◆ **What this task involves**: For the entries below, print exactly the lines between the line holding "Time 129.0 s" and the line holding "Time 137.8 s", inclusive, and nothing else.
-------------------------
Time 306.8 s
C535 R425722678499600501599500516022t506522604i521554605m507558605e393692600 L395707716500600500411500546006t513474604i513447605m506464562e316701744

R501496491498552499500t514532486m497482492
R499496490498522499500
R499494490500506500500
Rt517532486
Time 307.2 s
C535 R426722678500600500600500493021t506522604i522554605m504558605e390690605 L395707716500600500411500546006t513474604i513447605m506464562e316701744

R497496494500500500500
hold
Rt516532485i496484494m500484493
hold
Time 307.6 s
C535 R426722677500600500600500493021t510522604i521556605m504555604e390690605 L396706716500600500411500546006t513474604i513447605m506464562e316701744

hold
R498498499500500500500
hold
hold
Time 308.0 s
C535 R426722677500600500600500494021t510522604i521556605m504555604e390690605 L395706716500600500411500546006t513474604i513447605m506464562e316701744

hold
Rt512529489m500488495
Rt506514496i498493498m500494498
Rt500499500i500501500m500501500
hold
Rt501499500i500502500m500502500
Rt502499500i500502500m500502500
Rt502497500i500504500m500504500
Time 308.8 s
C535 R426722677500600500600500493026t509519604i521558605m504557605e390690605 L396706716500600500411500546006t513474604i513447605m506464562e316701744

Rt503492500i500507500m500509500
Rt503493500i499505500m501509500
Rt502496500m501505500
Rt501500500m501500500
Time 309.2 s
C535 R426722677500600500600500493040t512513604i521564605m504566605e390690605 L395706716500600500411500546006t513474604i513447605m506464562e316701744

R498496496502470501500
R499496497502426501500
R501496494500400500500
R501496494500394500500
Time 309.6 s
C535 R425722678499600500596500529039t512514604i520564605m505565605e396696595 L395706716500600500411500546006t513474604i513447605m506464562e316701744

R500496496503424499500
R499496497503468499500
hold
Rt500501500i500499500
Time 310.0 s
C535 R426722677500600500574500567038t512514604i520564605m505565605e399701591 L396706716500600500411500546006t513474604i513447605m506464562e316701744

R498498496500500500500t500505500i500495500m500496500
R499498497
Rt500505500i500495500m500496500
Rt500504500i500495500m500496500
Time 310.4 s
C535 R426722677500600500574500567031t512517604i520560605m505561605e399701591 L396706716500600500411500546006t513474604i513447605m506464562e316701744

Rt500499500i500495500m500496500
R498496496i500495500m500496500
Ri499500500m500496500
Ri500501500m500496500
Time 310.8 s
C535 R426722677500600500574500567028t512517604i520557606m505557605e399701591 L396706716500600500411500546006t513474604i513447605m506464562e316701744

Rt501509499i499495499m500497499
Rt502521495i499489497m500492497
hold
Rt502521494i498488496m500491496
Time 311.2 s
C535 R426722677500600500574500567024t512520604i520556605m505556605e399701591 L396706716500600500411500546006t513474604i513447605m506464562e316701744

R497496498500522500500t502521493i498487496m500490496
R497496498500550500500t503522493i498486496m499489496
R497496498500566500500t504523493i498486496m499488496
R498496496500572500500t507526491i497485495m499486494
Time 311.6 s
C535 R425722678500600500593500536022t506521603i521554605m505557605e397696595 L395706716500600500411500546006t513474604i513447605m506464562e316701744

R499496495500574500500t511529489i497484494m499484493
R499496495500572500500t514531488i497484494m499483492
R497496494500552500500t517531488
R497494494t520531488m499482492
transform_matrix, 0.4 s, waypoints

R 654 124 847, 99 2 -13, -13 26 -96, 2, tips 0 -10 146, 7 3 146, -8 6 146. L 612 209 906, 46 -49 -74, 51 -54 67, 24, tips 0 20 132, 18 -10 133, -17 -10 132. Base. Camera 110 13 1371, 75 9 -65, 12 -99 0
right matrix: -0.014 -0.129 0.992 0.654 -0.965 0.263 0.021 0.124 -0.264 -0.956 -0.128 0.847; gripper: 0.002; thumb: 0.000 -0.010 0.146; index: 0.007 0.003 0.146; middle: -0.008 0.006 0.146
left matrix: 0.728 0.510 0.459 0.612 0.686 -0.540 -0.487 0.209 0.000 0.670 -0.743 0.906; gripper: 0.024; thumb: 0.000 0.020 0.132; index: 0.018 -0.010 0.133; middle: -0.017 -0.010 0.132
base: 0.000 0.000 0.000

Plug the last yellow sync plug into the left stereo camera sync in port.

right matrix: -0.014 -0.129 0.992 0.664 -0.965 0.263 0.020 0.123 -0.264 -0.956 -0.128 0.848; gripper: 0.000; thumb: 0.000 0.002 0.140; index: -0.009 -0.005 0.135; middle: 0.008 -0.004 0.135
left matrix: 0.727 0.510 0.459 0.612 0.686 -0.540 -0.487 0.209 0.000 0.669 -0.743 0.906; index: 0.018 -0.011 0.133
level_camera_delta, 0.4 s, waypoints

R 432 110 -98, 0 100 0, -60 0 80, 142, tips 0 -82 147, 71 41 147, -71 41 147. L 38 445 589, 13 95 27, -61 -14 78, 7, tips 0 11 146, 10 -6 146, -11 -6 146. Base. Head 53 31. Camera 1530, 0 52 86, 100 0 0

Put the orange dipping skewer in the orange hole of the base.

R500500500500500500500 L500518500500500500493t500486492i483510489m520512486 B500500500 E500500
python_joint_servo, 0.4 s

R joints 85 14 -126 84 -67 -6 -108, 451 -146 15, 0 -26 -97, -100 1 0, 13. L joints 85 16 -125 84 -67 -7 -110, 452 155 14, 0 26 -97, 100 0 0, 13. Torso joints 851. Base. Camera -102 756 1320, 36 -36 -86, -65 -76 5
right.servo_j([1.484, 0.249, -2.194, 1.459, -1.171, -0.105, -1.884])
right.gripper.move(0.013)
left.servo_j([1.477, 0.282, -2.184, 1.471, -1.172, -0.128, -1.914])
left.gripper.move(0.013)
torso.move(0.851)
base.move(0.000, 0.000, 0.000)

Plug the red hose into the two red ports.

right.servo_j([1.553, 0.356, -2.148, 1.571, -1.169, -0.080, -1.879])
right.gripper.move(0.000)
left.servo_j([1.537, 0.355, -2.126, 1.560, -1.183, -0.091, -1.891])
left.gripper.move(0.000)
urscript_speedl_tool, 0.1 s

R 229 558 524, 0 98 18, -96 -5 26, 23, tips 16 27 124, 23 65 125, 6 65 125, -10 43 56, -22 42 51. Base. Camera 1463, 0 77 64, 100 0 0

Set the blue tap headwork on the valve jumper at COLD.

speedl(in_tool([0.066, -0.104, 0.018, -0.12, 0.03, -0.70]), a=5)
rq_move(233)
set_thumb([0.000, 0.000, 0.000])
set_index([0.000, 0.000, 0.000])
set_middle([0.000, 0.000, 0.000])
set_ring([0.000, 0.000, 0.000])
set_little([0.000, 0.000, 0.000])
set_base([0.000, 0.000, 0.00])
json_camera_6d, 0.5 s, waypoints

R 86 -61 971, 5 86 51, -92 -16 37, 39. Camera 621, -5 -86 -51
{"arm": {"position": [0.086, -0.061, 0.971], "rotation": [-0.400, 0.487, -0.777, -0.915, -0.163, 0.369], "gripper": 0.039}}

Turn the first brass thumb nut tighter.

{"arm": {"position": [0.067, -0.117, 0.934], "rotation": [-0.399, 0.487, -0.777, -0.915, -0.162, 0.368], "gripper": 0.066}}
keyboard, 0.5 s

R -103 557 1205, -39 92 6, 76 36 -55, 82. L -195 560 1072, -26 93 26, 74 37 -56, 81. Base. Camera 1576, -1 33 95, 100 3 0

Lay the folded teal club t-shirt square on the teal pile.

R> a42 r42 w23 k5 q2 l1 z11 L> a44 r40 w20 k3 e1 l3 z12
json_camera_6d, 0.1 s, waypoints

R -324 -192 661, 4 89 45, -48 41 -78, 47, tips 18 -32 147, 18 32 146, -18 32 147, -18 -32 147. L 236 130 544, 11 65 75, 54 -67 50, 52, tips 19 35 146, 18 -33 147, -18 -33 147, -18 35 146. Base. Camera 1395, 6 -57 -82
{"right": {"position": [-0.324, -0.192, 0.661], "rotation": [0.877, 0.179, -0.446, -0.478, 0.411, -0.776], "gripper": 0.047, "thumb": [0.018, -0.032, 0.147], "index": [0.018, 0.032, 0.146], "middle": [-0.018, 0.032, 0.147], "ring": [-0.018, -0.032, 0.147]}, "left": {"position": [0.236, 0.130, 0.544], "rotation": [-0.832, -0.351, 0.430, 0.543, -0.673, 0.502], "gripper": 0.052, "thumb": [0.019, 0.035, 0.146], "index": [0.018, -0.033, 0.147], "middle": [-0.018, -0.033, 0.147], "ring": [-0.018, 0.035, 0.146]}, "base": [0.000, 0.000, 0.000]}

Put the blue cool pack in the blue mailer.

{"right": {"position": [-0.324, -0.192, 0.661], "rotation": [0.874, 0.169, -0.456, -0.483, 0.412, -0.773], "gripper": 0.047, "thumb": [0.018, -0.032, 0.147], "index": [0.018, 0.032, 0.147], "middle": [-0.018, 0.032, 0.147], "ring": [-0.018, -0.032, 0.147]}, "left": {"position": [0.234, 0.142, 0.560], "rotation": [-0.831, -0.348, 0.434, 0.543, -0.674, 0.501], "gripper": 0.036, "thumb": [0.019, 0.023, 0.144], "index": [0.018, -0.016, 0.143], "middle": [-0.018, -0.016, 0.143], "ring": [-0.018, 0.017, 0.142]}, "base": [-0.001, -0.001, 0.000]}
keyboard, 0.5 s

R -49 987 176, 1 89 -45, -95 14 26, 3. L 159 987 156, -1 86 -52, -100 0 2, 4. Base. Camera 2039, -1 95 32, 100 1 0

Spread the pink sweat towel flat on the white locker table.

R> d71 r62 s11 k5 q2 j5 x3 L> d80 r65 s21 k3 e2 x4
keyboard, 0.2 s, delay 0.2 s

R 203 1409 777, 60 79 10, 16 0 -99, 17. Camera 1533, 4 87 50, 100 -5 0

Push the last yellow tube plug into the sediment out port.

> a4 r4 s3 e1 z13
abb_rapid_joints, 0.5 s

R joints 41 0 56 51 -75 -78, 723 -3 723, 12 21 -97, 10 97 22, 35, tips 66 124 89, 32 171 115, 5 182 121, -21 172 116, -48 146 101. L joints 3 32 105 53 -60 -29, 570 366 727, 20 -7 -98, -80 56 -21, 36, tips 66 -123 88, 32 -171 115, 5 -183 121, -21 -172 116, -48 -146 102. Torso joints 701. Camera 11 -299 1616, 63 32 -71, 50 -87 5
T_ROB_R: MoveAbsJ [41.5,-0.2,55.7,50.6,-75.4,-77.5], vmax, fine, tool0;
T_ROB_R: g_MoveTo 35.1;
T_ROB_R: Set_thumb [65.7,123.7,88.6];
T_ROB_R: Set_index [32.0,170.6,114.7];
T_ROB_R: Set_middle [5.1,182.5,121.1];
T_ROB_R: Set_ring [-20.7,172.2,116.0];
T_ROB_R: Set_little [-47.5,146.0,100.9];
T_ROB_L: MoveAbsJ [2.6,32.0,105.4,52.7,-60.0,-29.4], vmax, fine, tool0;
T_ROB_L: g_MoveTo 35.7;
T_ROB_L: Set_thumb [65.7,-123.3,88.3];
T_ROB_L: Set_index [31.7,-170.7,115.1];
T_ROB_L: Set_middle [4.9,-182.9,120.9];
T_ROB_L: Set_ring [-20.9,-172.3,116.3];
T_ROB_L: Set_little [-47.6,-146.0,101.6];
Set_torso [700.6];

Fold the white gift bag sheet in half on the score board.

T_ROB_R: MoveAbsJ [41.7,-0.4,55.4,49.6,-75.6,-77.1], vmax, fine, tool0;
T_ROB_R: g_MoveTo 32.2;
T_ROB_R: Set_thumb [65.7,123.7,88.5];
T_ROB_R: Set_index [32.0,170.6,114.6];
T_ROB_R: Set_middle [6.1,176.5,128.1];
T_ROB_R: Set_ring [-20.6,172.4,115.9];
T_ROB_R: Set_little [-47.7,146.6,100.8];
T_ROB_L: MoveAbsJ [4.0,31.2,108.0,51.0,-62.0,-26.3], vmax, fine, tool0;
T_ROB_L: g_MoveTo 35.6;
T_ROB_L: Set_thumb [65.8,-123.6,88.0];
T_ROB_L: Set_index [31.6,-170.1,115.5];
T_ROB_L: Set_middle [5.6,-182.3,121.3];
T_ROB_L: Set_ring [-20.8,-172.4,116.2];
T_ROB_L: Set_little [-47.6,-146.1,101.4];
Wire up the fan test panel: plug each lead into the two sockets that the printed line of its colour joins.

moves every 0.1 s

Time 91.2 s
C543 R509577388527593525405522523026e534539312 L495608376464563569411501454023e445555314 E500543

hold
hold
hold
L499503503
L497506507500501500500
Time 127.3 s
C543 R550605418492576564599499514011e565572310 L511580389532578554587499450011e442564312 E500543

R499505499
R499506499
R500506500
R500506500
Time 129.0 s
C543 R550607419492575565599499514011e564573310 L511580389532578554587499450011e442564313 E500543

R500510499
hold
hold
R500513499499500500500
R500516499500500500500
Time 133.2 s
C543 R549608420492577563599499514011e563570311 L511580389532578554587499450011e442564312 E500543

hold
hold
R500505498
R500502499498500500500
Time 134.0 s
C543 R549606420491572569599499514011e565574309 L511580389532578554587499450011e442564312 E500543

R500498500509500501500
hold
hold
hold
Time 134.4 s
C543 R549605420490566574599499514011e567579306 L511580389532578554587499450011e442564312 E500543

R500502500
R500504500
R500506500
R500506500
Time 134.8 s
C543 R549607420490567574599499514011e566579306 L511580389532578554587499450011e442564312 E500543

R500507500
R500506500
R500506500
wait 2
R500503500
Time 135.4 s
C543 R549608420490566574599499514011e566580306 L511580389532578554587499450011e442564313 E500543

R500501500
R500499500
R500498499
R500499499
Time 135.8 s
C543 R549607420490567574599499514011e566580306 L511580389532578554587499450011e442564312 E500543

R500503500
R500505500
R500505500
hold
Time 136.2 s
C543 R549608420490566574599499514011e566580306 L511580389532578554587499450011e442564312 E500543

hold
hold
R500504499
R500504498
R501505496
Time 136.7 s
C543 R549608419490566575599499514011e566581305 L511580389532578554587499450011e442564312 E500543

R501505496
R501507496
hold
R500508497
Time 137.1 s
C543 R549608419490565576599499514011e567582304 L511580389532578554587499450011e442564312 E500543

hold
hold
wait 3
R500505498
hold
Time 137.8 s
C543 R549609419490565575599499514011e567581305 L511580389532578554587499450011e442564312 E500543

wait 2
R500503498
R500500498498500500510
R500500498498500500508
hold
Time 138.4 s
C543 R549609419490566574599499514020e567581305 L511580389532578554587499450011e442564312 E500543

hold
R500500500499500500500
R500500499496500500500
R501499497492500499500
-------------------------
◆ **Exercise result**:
Time 129.0 s
C543 R550607419492575565599499514011e564573310 L511580389532578554587499450011e442564313 E500543

R500510499
hold
hold
R500513499499500500500
R500516499500500500500
Time 133.2 s
C543 R549608420492577563599499514011e563570311 L511580389532578554587499450011e442564312 E500543

hold
hold
R500505498
R500502499498500500500
Time 134.0 s
C543 R549606420491572569599499514011e565574309 L511580389532578554587499450011e442564312 E500543

R500498500509500501500
hold
hold
hold
Time 134.4 s
C543 R549605420490566574599499514011e567579306 L511580389532578554587499450011e442564312 E500543

R500502500
R500504500
R500506500
R500506500
Time 134.8 s
C543 R549607420490567574599499514011e566579306 L511580389532578554587499450011e442564312 E500543

R500507500
R500506500
R500506500
wait 2
R500503500
Time 135.4 s
C543 R549608420490566574599499514011e566580306 L511580389532578554587499450011e442564313 E500543

R500501500
R500499500
R500498499
R500499499
Time 135.8 s
C543 R549607420490567574599499514011e566580306 L511580389532578554587499450011e442564312 E500543

R500503500
R500505500
R500505500
hold
Time 136.2 s
C543 R549608420490566574599499514011e566580306 L511580389532578554587499450011e442564312 E500543

hold
hold
R500504499
R500504498
R501505496
Time 136.7 s
C543 R549608419490566575599499514011e566581305 L511580389532578554587499450011e442564312 E500543

R501505496
R501507496
hold
R500508497
Time 137.1 s
C543 R549608419490565576599499514011e567582304 L511580389532578554587499450011e442564312 E500543

hold
hold
wait 3
R500505498
hold
Time 137.8 s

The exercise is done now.